Speaker cables face a very different set of challenges than line‑level interconnects. Instead of carrying small signals into high‑impedance inputs, they must link a low‑impedance, high‑current power amplifier to a loudspeaker whose impedance and phase angle vary continuously across the audible band.

At this interface, several issues must be controlled simultaneously:

• High current and voltage swings across a wide frequency range, without adding significant series resistance or voltage drop.
• Frequency‑dependent reactance (inductance and capacitance) that can alter the amplifier’s stability, change damping factor, or introduce frequency‑dependent losses and group delay.
• Interaction between positive and negative conductors (pole coupling), which can increase effective capacitance, store and release energy, and blur transient response and imaging.

A true reference‑grade speaker cable must manage all of these while remaining as electrically “invisible” as possible to both amplifier and speaker.

The XerXes Reference Speaker Cable is built specifically to address the electrical stresses at the amplifier–speaker interface.

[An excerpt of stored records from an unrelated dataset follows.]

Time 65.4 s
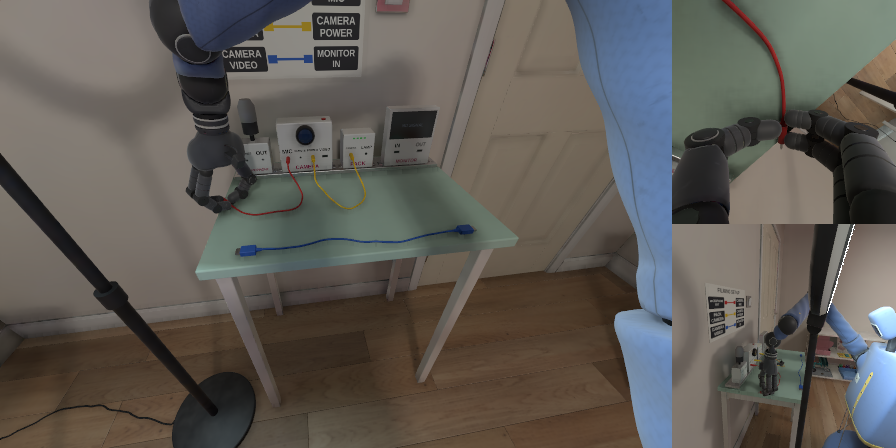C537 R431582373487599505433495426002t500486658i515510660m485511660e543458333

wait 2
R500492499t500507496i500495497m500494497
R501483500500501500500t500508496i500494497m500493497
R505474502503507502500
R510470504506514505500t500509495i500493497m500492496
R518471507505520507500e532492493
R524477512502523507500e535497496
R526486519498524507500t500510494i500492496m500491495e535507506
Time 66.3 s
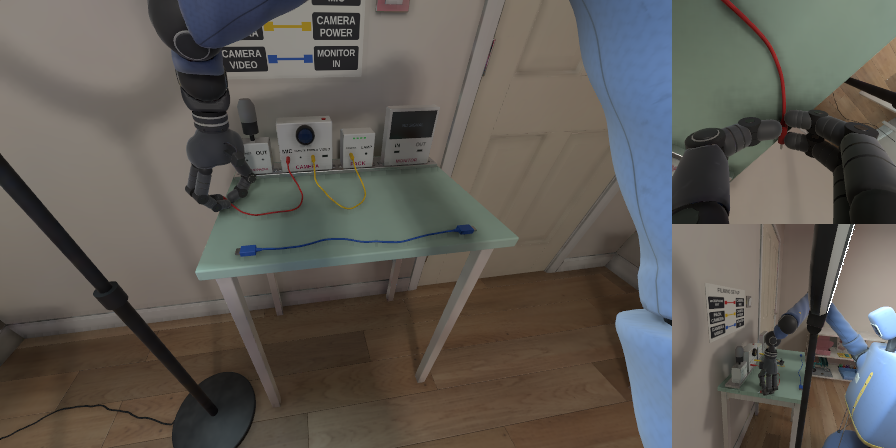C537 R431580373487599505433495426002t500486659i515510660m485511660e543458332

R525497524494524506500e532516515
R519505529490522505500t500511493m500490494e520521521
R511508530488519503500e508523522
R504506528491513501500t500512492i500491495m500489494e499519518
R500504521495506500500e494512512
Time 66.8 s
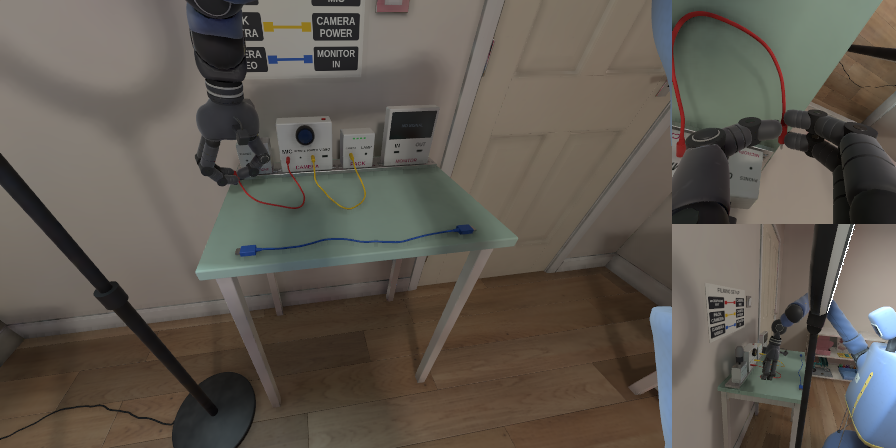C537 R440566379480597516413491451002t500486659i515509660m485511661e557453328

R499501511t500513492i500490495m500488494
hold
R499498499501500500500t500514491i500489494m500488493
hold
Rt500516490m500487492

A carefully tuned, multilayer dielectric system surrounds each conductor to reduce inductive and capacitive coupling between the positive and negative poles. This minimizes stored energy, pole‑to‑pole interaction, and frequency‑dependent reactance, helping the amplifier maintain control over the speaker across the full audio band—especially at high current and voltage swings.

Low series resistance and controlled geometry keep group delay and phase shift extremely small, so transient response, damping, and tonal balance remain stable from low bass through the top end.

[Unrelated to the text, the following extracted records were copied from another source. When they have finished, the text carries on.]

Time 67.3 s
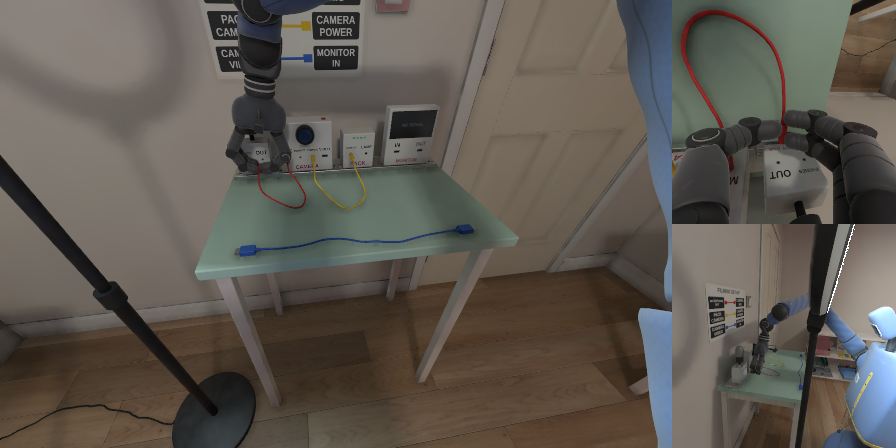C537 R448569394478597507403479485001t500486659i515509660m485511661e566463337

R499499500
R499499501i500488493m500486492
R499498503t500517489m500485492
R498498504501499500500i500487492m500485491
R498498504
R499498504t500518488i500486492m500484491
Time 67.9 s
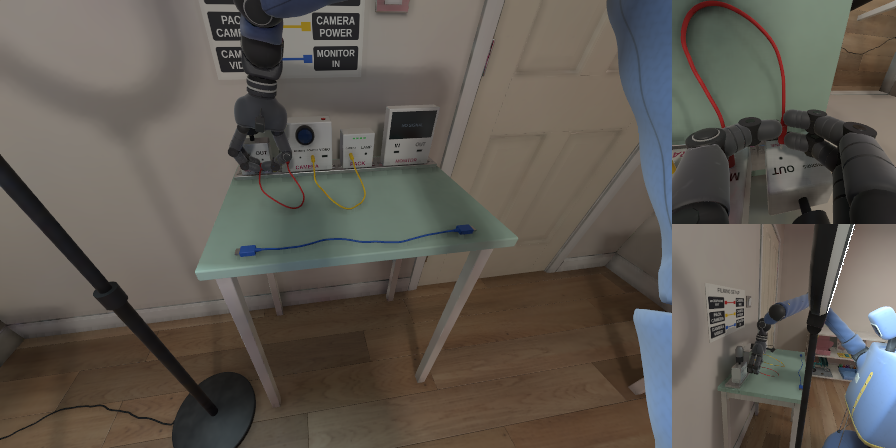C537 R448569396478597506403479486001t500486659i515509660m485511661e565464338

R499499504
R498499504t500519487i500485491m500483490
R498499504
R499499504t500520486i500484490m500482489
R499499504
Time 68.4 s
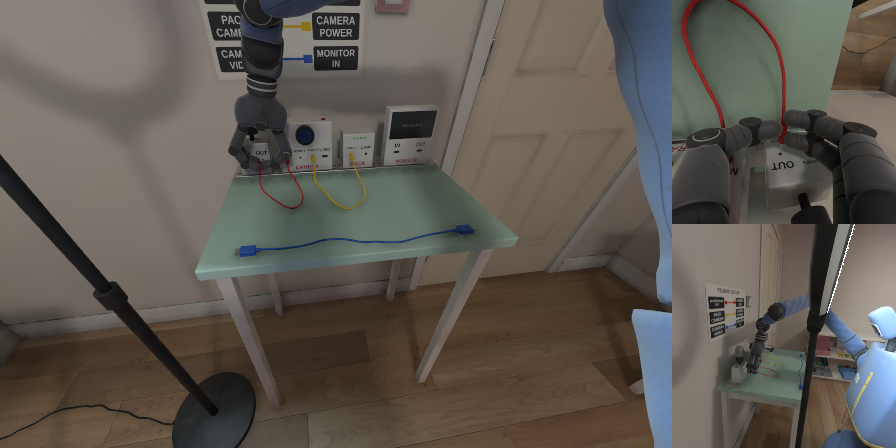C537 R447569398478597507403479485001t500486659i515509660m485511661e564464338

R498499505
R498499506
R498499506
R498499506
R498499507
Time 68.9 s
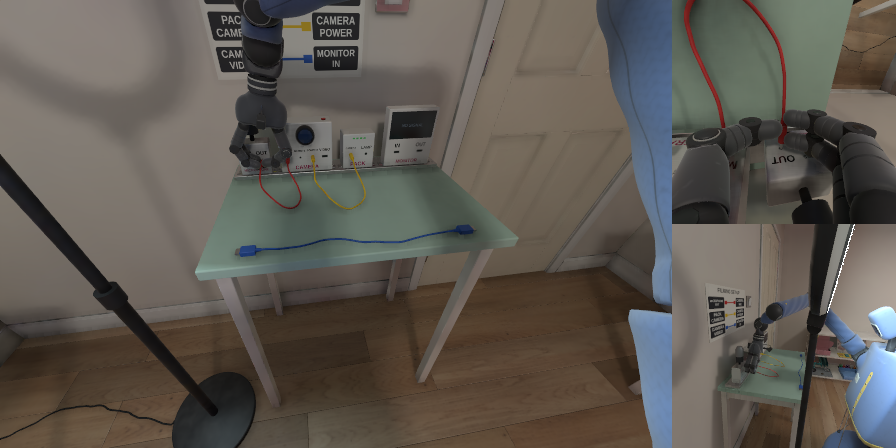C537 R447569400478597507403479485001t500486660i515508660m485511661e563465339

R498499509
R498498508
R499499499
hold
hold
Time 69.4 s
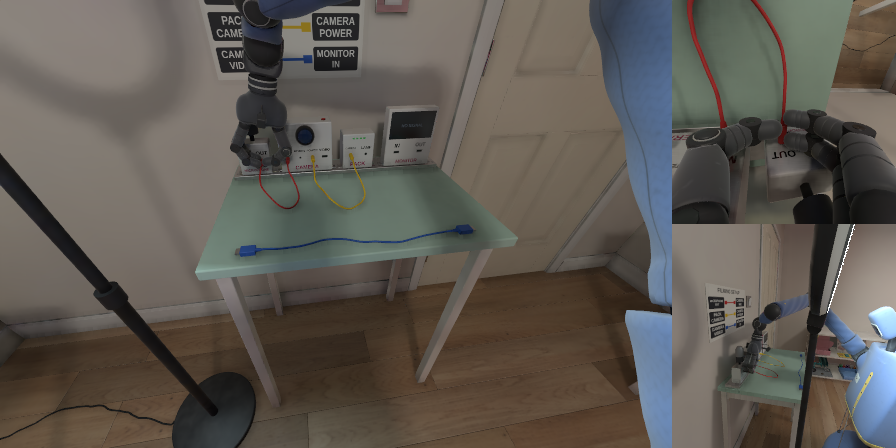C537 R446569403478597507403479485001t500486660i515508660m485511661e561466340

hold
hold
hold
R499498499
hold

XerXes uses a four‑cable stereo configuration, providing separate, optimized paths for each channel and allowing integration of auxiliary components or configurations (such as dedicated runs, bi‑wire/bi‑amp schemes, or future system changes) without compromising core performance.

In practice, the result is explosive and controlled dynamics, stable imaging, natural presence and pace, and preserved low‑level detail.